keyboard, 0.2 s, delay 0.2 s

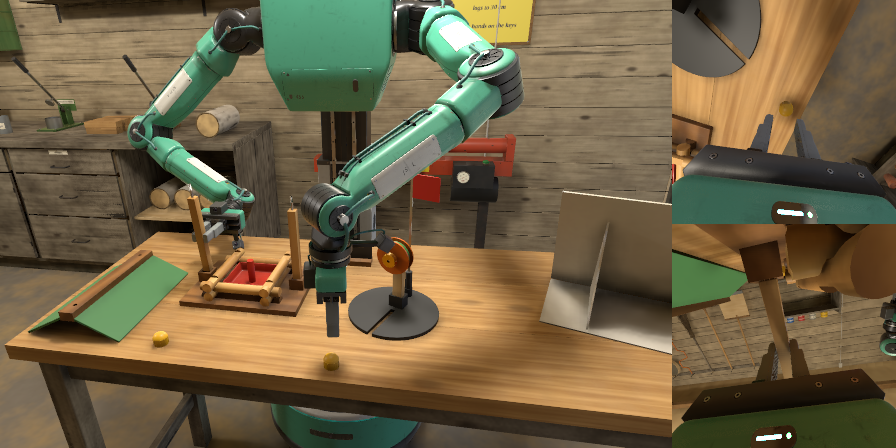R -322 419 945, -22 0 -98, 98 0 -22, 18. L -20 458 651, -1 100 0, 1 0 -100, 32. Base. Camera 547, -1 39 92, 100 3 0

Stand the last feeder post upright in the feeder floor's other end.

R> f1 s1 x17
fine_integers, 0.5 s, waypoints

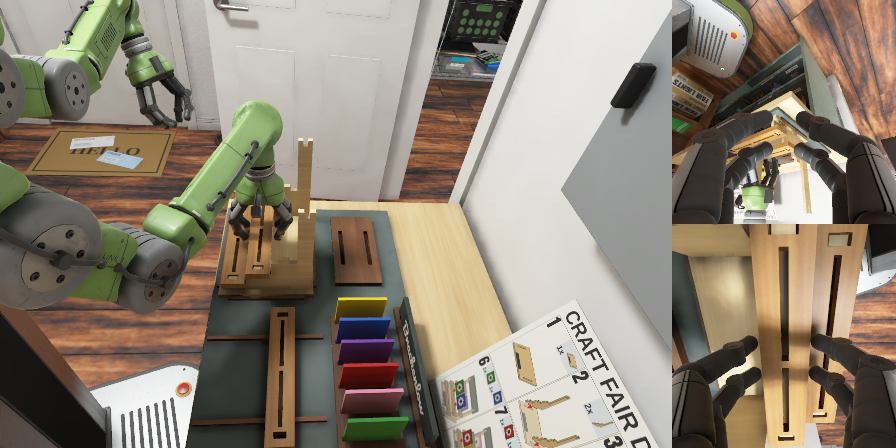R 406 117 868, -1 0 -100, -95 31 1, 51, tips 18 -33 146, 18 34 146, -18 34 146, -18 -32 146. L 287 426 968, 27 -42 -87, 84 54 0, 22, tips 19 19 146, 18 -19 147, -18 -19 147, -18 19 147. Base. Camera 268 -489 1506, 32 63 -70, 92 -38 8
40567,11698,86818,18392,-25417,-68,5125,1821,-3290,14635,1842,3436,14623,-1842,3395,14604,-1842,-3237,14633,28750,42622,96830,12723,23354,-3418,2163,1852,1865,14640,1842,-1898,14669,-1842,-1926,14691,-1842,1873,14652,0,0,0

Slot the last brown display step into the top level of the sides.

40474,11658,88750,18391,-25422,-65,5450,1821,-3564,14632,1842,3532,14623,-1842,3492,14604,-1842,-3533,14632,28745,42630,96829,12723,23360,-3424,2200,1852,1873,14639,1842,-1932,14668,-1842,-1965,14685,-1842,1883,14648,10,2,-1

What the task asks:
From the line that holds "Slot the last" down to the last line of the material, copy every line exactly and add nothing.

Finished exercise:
Slot the last brown display step into the top level of the sides.

40474,11658,88750,18391,-25422,-65,5450,1821,-3564,14632,1842,3532,14623,-1842,3492,14604,-1842,-3533,14632,28745,42630,96829,12723,23360,-3424,2200,1852,1873,14639,1842,-1932,14668,-1842,-1965,14685,-1842,1883,14648,10,2,-1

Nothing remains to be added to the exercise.